We have collectively seen 19 cases and reviewed the literature regarding another 15 cases. All met the case definition of vaping-associated lung injury, which includes “abnormalities on chest imaging.” We identified four imaging patterns that correlated with pathological findings attributable to vaping, including acute eosinophilic pneumonia, diffuse alveolar damage, organizing pneumonia, and lipoid pneumonia. In addition, some cases were associated with variegated imaging patterns. Through clinical and pathological investigations, patterns of giant-cell interstitial pneumonia, hypersensitivity pneumonitis, and diffuse alveolar hemorrhage were identified.

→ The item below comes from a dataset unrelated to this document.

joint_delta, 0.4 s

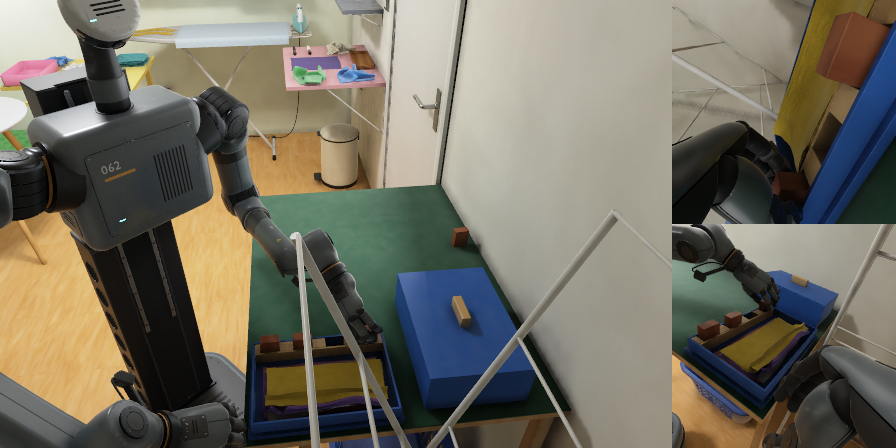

Although the variety of imaging patterns suggests different mechanisms of injury, and more patterns will probably be reported, most of the patterns have basilar-predominant consolidation and ground-glass opacity, often with areas of lobular or subpleural sparing. Rapidly developing acute lung injuries (e.g., acute eosinophilic pneumonia and diffuse alveolar damage) are associated with inhalational injuries and have overlapping pathological and imaging findings,5 and they have been reported to occur with vaping.1 Hypersensitivity pneumonitis is an immune response to an environmental antigen, but the antigens related to vaping are unknown. Lipoid pneumonia is an inflammatory response to the presence of lipids within the alveolar space and typically results from aspiration of hydrocarbons or oil-based products, but it has now been seen with vaping. We have not observed the computed tomographic finding of fat attenuation in the lung, which is a hallmark of lipoid pneumonia, in these cases of vaping-associated lung injury. Not all cases are acute; organizing pneumonia often develops subacutely, over a period of days to weeks, and the one case of giant-cell interstitial pneumonia (a rare fibrosing interstitial lung disease) that was correlated with hard metals in ENDS developed over a period of 6 months.